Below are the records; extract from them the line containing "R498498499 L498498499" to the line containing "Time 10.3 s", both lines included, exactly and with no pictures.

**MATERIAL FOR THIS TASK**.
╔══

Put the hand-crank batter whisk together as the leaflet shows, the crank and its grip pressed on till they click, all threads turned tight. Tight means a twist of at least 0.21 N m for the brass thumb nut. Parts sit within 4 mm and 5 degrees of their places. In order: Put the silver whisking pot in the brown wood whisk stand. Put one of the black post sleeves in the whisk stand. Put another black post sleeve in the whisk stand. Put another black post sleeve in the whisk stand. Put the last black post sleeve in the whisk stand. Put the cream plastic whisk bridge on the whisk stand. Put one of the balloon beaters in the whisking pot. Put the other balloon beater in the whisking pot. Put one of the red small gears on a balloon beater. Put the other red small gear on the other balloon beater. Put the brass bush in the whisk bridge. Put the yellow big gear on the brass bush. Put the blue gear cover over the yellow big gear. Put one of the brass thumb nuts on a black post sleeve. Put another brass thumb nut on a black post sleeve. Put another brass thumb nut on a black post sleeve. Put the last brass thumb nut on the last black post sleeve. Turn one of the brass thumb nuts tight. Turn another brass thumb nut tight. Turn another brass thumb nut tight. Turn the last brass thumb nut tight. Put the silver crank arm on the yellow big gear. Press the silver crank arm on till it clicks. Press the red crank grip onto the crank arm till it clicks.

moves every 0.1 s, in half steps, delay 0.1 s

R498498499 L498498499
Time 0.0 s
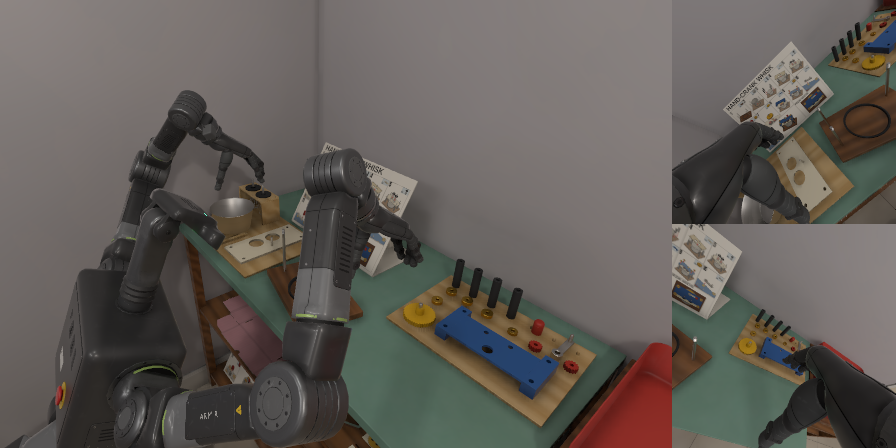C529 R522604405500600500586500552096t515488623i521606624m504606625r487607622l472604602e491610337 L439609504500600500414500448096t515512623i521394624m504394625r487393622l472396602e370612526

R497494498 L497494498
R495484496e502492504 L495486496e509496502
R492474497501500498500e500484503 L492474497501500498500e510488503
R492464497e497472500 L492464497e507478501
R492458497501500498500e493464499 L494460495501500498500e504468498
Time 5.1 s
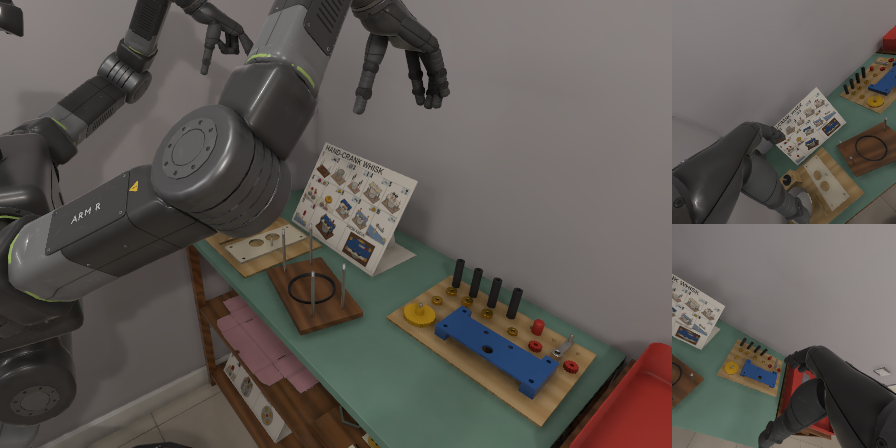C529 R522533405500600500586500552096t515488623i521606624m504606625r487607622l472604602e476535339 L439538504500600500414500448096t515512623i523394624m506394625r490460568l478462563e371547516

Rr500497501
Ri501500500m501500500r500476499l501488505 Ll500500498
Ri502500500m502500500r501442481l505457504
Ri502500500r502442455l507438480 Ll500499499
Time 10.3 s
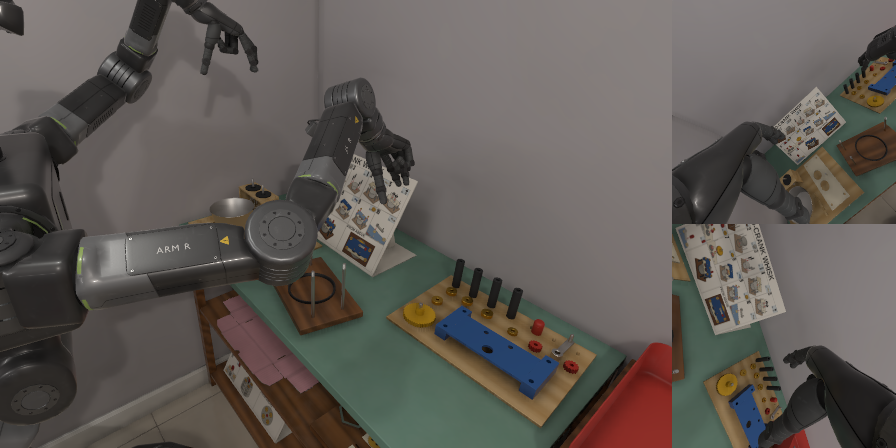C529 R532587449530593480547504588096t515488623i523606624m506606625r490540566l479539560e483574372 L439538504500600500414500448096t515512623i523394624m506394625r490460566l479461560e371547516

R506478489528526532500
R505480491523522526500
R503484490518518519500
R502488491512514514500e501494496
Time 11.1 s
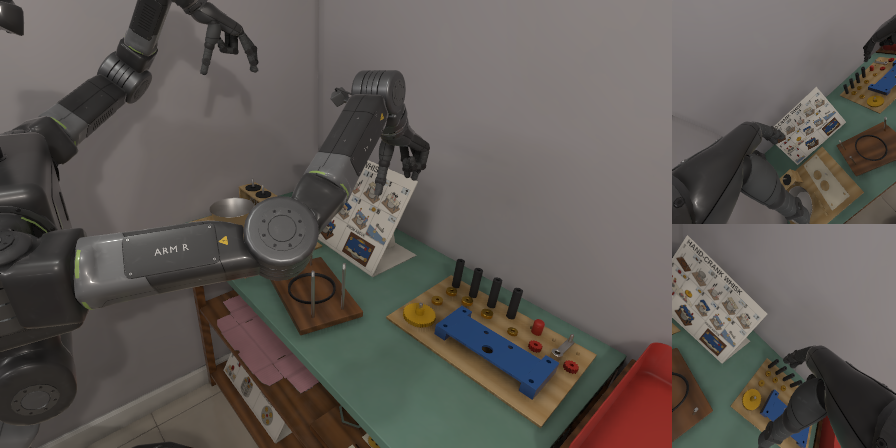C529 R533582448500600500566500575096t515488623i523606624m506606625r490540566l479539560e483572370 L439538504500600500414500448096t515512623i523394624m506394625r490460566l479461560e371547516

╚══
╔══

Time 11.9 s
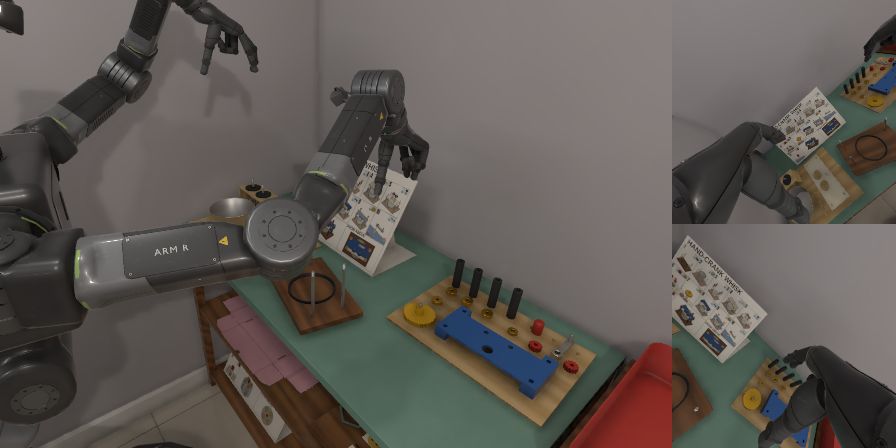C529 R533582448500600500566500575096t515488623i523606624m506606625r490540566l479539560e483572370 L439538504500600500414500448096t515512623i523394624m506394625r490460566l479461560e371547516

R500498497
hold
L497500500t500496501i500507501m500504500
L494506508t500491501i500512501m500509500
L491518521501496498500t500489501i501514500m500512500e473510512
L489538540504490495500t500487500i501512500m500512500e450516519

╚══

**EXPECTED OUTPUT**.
R498498499 L498498499
Time 0.0 s
C529 R522604405500600500586500552096t515488623i521606624m504606625r487607622l472604602e491610337 L439609504500600500414500448096t515512623i521394624m504394625r487393622l472396602e370612526

R497494498 L497494498
R495484496e502492504 L495486496e509496502
R492474497501500498500e500484503 L492474497501500498500e510488503
R492464497e497472500 L492464497e507478501
R492458497501500498500e493464499 L494460495501500498500e504468498
Time 5.1 s
C529 R522533405500600500586500552096t515488623i521606624m504606625r487607622l472604602e476535339 L439538504500600500414500448096t515512623i523394624m506394625r490460568l478462563e371547516

Rr500497501
Ri501500500m501500500r500476499l501488505 Ll500500498
Ri502500500m502500500r501442481l505457504
Ri502500500r502442455l507438480 Ll500499499
Time 10.3 s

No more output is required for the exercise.